Slangenkruid (Echium vulgare) is een een-, twee- of meerjarige plant uit de ruwbladigenfamilie (Boraginaceae). In Nederland komt de plant vooral voor in kalkrijke duinen, op warme, iets bemeste zandgrond. Hierbuiten is het een zeldzame plant, vooral in noordoostelijk Nederland.
In Europa loopt het verspreidingsgebied van Midden-Scandinavië tot Spanje. In Noord-Amerika is de plant ingevoerd.

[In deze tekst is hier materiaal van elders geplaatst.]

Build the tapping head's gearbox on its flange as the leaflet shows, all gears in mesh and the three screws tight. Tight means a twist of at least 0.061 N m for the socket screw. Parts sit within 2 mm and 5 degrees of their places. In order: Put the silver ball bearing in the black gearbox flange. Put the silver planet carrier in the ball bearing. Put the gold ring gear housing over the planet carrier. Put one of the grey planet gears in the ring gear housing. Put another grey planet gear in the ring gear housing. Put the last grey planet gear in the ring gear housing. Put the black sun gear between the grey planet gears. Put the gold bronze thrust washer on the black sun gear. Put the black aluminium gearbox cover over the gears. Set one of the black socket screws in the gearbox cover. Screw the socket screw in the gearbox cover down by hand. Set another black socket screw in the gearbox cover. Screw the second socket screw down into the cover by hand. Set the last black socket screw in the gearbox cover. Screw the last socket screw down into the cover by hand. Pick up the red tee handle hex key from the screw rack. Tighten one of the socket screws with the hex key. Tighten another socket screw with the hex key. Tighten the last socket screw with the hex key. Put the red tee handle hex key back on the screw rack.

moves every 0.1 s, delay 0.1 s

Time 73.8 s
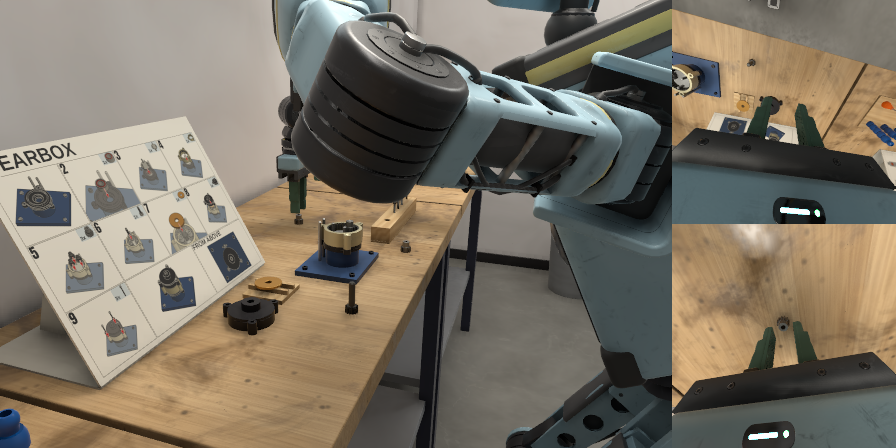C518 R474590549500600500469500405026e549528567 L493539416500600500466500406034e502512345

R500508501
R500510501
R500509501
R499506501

De plant is een waardplant voor Cynaeda dentalis (enige waardplant), Coleophora onosmella, Coleophora pennella, distelvlinder (Cynthia cardui), Ethmia bipunctella, Lobesia abscisana, Lobesia artemisiana, Tinagma balteolella, Tinagma ocnerostomella en het motvlindertje Douglasia ocnerostomella .

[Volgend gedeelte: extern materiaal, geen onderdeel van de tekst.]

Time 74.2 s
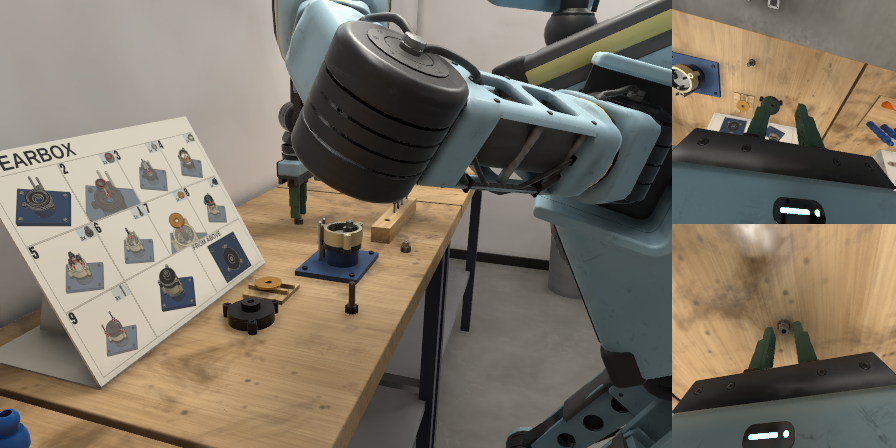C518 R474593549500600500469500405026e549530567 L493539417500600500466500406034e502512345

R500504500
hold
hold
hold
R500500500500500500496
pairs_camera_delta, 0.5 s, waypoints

Slangenkruid wordt bestoven door honingbijen, hommels en door wilde bijen als de andoornbij, geelgespoorde houtmetselbij, gouden metselbij (Osmia aurulenta), grote wolbij (Anthidum manicatum), kleine wolbij (Anthidium punctatum ), nepetabij (Anthophora quadrimaculata), slangenkruidbij (Osmia adunca), witte rouwbij (Melecta luctuosa) en zwaluwbij (Osmia anthocopoides).

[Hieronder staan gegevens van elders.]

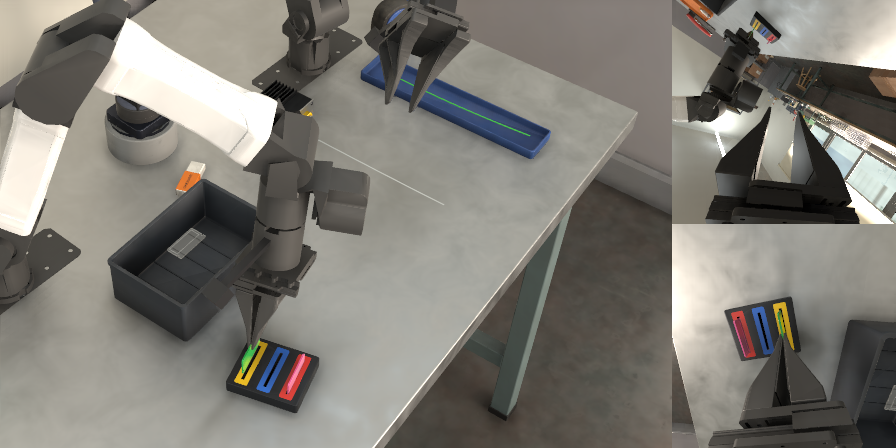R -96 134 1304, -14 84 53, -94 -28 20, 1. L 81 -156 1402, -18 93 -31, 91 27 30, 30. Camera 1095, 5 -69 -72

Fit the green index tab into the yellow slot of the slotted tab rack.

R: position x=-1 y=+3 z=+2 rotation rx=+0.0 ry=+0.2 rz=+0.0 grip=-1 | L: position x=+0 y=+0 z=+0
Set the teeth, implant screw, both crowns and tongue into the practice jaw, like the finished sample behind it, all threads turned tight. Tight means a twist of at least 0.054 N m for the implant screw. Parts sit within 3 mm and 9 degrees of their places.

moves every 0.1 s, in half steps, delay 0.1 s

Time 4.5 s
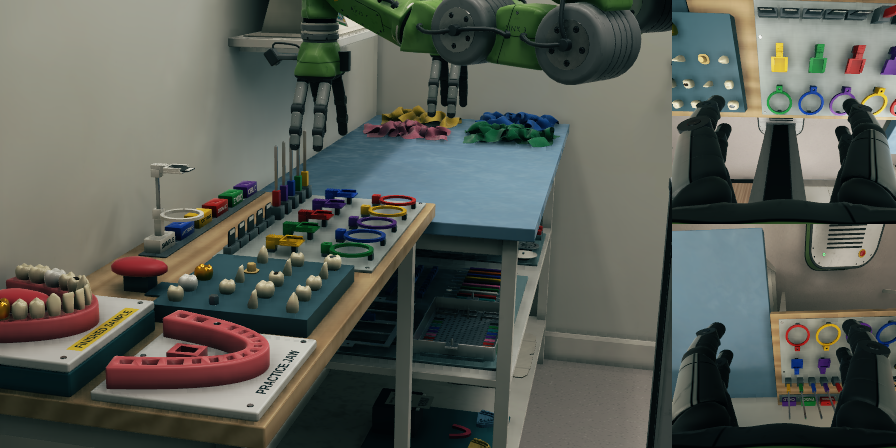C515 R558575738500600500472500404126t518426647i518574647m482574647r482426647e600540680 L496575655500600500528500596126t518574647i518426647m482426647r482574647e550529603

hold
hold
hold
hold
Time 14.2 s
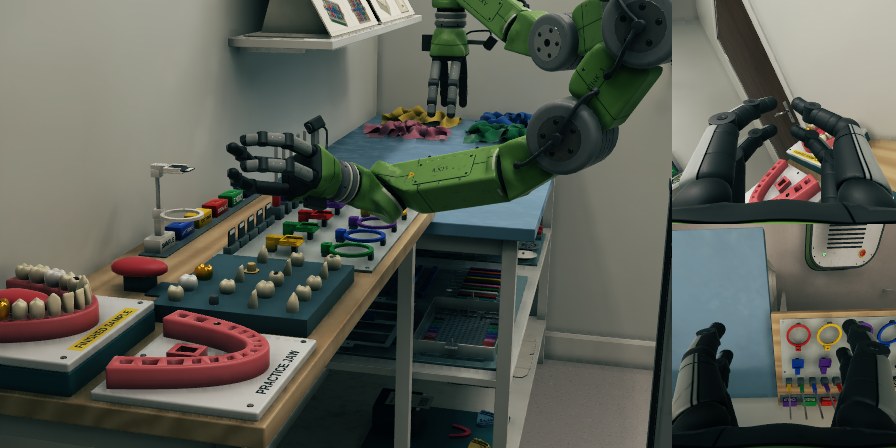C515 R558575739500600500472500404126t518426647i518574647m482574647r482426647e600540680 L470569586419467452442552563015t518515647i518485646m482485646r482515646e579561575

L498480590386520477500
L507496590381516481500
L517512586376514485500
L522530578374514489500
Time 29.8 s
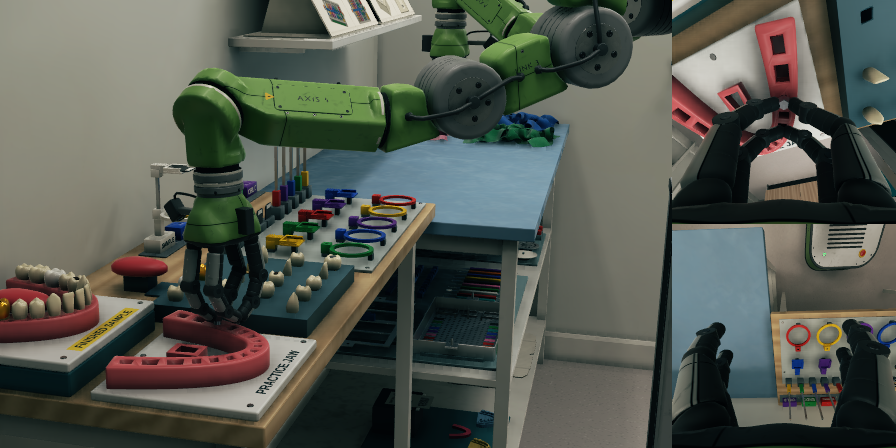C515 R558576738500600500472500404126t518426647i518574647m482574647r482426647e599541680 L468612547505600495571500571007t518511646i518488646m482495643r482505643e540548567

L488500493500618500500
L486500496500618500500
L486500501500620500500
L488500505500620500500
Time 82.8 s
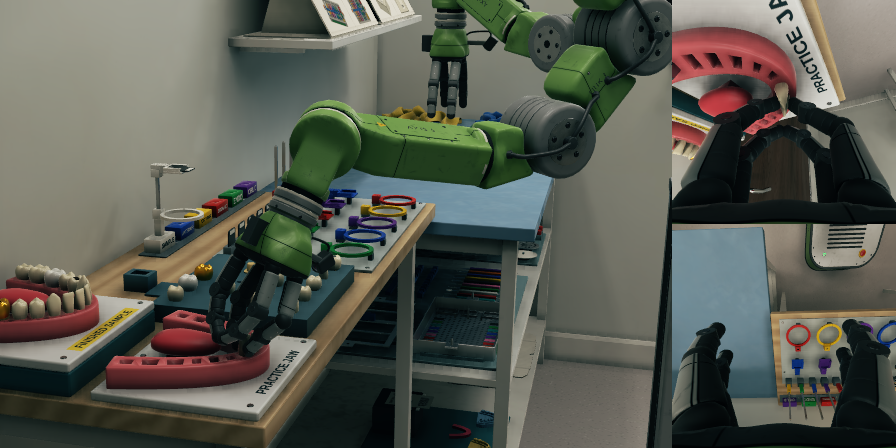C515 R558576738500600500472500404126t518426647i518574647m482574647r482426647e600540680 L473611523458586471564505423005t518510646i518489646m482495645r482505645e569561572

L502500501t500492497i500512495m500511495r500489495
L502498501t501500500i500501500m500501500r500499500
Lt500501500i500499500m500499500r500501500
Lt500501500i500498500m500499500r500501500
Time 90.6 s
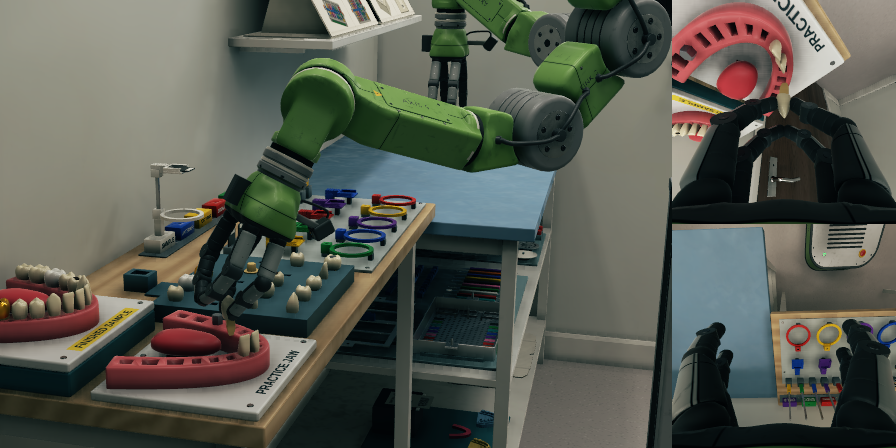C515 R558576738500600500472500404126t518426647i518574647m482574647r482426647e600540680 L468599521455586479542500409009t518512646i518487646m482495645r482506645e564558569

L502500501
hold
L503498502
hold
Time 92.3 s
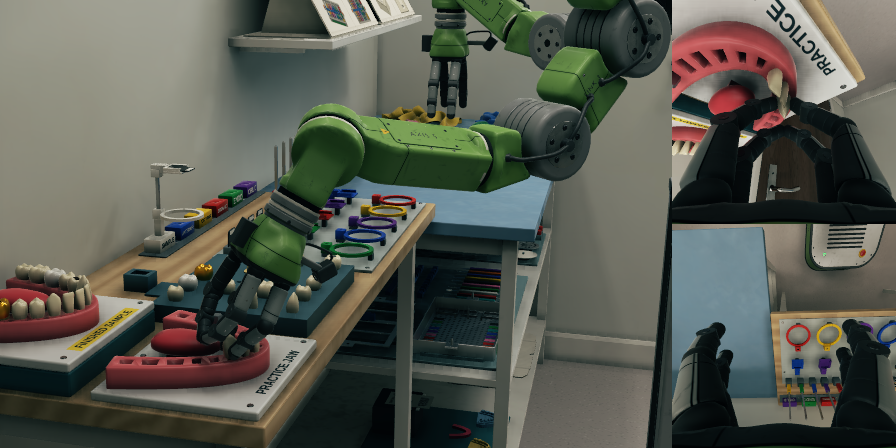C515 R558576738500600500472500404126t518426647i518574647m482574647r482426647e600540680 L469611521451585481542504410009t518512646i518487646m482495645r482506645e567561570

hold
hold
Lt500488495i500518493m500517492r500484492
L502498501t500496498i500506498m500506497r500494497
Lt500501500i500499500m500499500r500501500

Volgens de lijfarts van de Romeinse keizer Nero, Dioscorides, helpt de wortel, indien met wijn gedronken, tegen slangenbeten.
De wortel is in het verleden gebruikt als basis voor rode verf. De plant bevat pyrrolizidine alkaloïden en dient daarom niet gegeten te worden. Het sap wordt als fytofarmaceutisch middel wel toegepast in kompressen bij steenpuisten.